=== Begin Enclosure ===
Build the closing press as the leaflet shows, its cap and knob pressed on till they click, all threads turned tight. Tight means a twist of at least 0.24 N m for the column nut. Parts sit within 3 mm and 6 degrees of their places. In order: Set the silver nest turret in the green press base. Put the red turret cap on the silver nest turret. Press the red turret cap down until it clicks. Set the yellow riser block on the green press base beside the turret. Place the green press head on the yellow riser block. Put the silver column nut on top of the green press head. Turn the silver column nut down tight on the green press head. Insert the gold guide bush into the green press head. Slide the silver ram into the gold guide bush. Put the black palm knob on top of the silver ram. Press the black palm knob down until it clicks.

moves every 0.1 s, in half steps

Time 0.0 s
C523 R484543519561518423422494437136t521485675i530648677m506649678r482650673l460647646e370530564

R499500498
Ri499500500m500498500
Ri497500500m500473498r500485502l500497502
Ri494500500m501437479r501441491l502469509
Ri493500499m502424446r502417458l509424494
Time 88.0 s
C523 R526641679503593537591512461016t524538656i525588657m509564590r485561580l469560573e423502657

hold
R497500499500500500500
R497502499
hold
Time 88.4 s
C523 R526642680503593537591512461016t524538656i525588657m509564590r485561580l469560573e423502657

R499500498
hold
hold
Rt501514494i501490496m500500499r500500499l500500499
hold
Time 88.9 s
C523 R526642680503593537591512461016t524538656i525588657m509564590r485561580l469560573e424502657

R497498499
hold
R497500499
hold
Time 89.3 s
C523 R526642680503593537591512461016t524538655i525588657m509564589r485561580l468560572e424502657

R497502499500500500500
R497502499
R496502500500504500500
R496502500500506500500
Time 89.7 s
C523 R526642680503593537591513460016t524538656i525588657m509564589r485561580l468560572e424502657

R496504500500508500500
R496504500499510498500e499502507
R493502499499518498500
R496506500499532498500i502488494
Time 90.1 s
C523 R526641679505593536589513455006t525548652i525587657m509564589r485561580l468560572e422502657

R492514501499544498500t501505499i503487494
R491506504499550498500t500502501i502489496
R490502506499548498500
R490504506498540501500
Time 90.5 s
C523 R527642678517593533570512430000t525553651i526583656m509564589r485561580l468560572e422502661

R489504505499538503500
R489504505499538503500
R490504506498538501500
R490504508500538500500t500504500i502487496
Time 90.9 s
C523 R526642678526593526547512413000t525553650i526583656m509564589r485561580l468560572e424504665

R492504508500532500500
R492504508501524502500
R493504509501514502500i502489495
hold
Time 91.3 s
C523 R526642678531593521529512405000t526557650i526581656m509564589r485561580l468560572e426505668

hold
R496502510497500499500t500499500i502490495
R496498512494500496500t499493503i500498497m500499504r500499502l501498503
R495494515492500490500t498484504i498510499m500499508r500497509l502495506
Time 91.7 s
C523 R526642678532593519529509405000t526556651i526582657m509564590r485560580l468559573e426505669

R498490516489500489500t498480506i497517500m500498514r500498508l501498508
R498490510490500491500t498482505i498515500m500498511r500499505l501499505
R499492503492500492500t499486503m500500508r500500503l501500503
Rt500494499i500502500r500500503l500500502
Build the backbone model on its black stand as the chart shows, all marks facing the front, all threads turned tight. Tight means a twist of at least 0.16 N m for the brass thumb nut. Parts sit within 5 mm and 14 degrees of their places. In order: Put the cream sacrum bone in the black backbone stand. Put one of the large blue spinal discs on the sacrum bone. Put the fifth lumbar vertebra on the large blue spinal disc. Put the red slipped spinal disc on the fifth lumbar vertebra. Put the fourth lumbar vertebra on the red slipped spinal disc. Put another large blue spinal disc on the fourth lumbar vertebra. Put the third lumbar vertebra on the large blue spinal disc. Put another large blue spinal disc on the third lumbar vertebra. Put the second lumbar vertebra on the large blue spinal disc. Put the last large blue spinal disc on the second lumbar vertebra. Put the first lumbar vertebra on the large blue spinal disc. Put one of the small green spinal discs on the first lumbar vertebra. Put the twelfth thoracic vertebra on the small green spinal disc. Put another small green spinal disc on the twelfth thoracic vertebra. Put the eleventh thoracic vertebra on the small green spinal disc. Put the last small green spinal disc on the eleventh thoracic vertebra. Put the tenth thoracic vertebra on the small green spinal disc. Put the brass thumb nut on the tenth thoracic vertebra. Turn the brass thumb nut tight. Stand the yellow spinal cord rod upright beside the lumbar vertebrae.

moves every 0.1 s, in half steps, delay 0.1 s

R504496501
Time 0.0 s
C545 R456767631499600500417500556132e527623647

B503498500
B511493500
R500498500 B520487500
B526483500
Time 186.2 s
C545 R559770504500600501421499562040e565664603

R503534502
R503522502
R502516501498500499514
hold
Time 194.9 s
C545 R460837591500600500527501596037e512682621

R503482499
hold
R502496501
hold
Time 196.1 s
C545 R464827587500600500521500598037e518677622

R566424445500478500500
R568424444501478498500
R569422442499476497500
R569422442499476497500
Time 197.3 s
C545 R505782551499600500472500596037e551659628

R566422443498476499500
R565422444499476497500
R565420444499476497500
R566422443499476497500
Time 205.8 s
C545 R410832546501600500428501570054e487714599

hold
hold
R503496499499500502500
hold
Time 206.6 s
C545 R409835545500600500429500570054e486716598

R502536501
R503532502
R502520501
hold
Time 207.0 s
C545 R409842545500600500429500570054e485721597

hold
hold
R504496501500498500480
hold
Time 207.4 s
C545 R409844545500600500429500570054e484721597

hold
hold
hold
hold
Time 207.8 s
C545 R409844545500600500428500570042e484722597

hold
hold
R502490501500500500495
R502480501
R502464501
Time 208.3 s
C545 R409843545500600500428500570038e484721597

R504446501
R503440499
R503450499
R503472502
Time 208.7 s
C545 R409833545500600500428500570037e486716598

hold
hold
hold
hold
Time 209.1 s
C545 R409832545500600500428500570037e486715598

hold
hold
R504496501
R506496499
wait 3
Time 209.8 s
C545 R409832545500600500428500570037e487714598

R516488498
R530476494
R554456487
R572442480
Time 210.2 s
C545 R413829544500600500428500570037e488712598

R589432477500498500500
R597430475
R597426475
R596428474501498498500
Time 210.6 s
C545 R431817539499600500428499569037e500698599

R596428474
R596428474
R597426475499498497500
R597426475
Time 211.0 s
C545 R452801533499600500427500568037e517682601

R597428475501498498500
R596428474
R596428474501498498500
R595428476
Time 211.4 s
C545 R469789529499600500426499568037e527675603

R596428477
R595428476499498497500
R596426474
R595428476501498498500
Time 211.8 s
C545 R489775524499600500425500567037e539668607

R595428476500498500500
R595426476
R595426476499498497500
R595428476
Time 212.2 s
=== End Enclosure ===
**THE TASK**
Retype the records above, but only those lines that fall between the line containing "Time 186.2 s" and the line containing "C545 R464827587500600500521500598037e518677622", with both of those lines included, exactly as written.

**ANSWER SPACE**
Time 186.2 s
C545 R559770504500600501421499562040e565664603

R503534502
R503522502
R502516501498500499514
hold
Time 194.9 s
C545 R460837591500600500527501596037e512682621

R503482499
hold
R502496501
hold
Time 196.1 s
C545 R464827587500600500521500598037e518677622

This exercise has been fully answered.